Finalmente
llegamos a Monte la Reina, un apartadero en medio del campo. Ni
siquiera había edificios, sólo un muelle de carga. Descargamos
los vehículos y formamos una columna con todos ellos. El
RACA 41 en pie de guerra, no te digo nada. El Segundo Grupo -el
mío, el mejor- abría la marcha. Primero iba el Land Rover del
teniente coronel, y detrás el del comandante. Luego venían
los jeeps de la Plana Mayor y de las baterías, los camiones y,
cerrando la marcha, las piezas ATP -autopropulsadas- de la 4ª y 5ª
Baterías. Detrás seguía el Primer Grupo -Plana Mayor y 1ª y
2ª Baterías-. Los de la Plana Mayor de Mando y la Batería de
Servicios habían salido días antes para montar el campamento.
A
mí me colocaron en el coche del comandante, no sé por qué. Igual
fue por ser alto, por llevar gafas o porque estaba allí en el
momento adecuado.
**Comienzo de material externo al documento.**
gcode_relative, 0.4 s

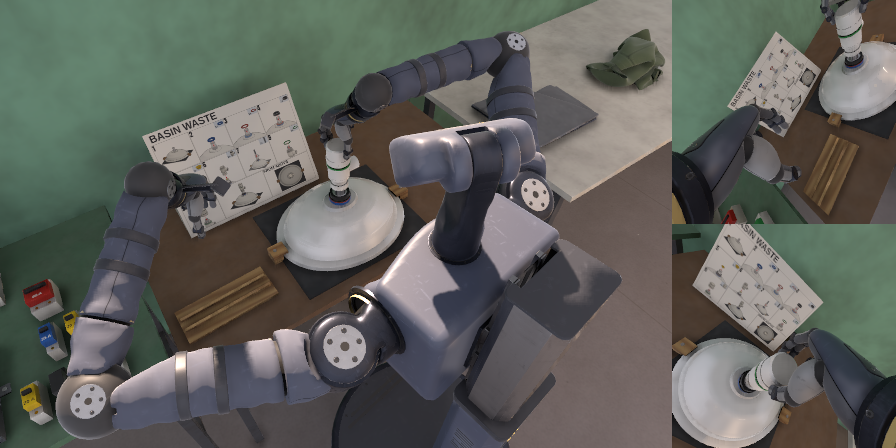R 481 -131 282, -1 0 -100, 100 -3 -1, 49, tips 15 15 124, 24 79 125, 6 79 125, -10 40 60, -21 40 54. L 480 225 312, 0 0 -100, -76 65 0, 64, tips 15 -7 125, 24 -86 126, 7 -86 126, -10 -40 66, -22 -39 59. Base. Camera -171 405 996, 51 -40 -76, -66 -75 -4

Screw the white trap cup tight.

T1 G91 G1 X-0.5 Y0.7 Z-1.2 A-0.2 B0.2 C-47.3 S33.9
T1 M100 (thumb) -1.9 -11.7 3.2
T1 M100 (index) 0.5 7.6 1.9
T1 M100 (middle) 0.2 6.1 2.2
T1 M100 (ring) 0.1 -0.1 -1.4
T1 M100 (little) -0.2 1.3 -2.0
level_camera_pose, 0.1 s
Conducía Maíllo, el ordenanza del comandante.
Maíllo era de Getafe y le encantaba Serrat, pero sólo cuando
cantaba en castellano. Nadie es perfecto. A su lado iba el
comandante Ibáñez, dotado de un cabezón impresionante.
La gorra quedaba ridícula en aquella cabeza. El conjuto
cabeza de comandante-gorra parecía un envase de Moussel de
Legrain (París). Se decía que el comandante había
sido compañero de academia militar del Rey. Qué bien,
pensábamos la clase de tropa.
Los
asientos traseros los ocupábamos cuatro guris de la Plana Mayor. Uno
de nosotros -no era yo, por suerte- portaba una radio de
transmisiones, un armatoste del tamaño de una mochila de colegial
de Secundaria, con antena telescópica, pilas inmensas
que tardaban horas en recargarse, telefonillo cutre de Gila y sonido
espantoso. Nunca oí funcionar correctamente una de estas
radios, cosa que tampoco me importaba, desde luego.
La
columna motorizada avanzaba lentamente por la campiña zamorana. El
paisaje era agradable, tierras ocres por todas partes,
salpicadas de árboles no muy verdes. A pesar de que el día
empezó lluvioso en Segovia, a medida que viajamos hacia el
oeste el sol fue ganado terreno en el cielo. Chupitas,
camisas y pantalones se habían secado y ahora el sol descendía
lentamente en el cielo, regalándonos un largo y sereno
atardecer de principios de otoño.
Llegamos
a un cruce de caminos y la columna se detuvo. ¿Era a la izquierda?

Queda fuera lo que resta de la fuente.